一盏。
两盏。
三盏。
火光自四壁次第亮起,转瞬便将楼阁照得通明,月色顿时被烛火之光压出门外。
那一瞬间,石瑶只觉眼前一暗,又是一明。
再抬眸时,袁天罡脸上铁面依旧森冷。
烛火映在那张铁面之上,明明有光,却仍旧照不出半点温度。
暗哑的声音随之响起:“这些日子,你辛苦了!”
石瑶微微抬眸,她跟随袁天罡多年,知道这句话并非客套。
朱友贞这条线走到今日,确实耗费了太多心思。
从玄冥教孟婆,到朱友贞身旁的侍女石瑶,再到梁国军中那一根不断拨弄君心的暗线,她在朱友贞身上花了太多时间。
可最后收走朱友贞性命的人,却不是她。
“只是······朱友贞并非我所杀,而是死于那韩澈之手。”
袁天罡缓缓起身,那高大的身影自案后立起时,整个楼阁里的火光都仿佛低了一低。
“无碍,朱梁已灭,也是该他粉墨登场了。”
石瑶目光随着袁天罡而动。
她迟疑片刻,终究还是开口。
“此人武功已至石瑶所不能理解之地步,且此人之手段与谋算非同寻常,借天下大势掀风起浪,已成气候,今后祸患恐更胜朱梁。

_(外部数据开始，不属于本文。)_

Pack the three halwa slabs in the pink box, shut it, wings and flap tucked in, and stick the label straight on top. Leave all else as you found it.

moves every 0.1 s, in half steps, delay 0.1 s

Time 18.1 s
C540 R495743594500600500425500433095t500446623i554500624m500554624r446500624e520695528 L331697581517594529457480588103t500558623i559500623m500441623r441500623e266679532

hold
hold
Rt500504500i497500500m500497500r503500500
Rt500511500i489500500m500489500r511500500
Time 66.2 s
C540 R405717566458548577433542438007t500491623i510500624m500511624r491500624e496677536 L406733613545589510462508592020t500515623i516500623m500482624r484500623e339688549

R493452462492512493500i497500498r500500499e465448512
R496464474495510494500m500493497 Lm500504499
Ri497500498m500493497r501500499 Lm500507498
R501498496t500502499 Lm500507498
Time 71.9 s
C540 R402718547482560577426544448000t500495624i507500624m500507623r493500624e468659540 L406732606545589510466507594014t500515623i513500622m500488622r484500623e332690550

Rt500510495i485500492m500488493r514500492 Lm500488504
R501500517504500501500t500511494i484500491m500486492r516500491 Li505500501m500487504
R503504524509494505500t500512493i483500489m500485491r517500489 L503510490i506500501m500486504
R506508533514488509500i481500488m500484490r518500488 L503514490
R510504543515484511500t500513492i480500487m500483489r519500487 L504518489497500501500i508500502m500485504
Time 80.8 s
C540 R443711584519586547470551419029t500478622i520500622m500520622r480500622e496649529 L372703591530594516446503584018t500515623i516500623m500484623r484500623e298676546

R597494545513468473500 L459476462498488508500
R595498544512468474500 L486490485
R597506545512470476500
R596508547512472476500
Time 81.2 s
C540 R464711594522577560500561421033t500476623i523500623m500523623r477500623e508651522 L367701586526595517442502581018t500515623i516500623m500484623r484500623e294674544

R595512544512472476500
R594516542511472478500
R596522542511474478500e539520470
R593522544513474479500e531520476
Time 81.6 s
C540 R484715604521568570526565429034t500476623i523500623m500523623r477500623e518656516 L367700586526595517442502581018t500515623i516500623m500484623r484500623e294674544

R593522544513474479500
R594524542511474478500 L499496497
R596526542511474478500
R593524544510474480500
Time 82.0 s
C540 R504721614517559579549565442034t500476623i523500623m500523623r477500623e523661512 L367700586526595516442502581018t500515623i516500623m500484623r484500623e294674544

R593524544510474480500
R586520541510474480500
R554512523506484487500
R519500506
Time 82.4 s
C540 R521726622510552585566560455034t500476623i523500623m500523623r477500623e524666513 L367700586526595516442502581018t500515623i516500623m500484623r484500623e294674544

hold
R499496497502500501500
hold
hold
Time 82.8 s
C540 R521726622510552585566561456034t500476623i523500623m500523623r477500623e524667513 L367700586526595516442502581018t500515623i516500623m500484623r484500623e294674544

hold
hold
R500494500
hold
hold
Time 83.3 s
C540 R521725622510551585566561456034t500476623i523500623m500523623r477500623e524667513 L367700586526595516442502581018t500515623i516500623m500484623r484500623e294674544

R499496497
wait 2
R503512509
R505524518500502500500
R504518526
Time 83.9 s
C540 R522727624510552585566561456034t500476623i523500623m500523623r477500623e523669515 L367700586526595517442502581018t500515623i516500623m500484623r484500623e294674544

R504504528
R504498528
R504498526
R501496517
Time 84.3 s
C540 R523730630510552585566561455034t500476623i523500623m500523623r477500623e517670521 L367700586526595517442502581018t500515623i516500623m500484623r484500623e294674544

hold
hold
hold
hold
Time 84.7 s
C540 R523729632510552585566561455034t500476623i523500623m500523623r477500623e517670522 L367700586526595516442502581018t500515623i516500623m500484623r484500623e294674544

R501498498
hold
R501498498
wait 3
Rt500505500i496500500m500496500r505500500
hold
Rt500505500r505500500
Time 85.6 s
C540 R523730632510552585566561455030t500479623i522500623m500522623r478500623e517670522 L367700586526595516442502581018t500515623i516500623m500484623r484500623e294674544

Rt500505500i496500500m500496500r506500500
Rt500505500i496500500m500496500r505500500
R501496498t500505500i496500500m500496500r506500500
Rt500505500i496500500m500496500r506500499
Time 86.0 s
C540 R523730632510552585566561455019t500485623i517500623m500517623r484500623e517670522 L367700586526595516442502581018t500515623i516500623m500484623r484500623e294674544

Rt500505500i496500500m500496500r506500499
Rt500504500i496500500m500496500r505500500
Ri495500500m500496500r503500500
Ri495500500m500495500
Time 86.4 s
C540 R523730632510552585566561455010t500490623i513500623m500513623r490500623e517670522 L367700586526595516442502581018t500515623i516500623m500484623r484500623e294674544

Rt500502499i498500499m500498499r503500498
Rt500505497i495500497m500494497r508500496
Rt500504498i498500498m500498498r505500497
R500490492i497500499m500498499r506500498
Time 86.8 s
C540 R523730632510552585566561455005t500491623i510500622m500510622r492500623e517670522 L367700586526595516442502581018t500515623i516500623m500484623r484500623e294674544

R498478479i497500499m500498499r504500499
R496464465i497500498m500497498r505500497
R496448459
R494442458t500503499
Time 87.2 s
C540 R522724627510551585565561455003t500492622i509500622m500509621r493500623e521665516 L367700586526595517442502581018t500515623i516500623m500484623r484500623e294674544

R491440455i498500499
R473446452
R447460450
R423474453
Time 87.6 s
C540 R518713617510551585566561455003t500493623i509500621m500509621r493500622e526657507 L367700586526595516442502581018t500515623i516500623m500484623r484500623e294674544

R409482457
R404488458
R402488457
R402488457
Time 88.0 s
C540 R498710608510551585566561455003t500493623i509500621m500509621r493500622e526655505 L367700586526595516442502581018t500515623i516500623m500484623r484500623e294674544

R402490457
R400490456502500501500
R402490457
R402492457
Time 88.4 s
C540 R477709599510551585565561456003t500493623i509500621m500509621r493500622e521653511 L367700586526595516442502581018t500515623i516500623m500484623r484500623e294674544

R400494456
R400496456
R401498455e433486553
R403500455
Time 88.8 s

”
这话说得很重,却不是危言耸听。
在石瑶眼中,如今的韩澈已不是当初洛阳城中那个身患心疾、需要借身份与投诚保命的神荼。
也不是那个疗愈心疾,随朱友珪杀入洛阳皇宫的刽子手。
那时的韩澈危险,可那种危险,还在玄冥教内,还在一人一事之间。
如今的韩澈,却已把手伸向了天下。
他借李存勖攻梁。
借岐国牵制梁军。
借朱友贞疯狂逼梁军崩溃。
借钟小葵与王彦章收降卒之心。
借大梁灭亡开自己入蜀之局。
这已经不是普通的江湖枭雄,更不是单纯的玄冥教教主。
石瑶甚至觉得,若给韩澈足够时间,此人恐怕真能用那些阴诡狠辣的手段,一点点把天下各方势力全都拖入他的棋盘里。
这并非朱梁可比。
朱梁再凶,也只是占了天下一隅,靠朱温旧威与梁国军力撑着。
韩澈却不一样,他手里原本没有那么多东西,可他总能从别人手里夺。
夺人。
夺势。
夺名。
夺心。
更可怕的是,他知道什么时候该杀,什么时候该跪,什么时候该笑,什么时候该退。
这种人,若无天命在身,便是乱世最大的灾祸。
袁天罡却似并不意外,不疾不徐地自一旁书架上取出一个卷轴来,回到案前坐下。
“要的就是他这份掀风起浪能力,来为将来新的大唐打下坚实的根基,如此方才不负他韩偓之子的身份。”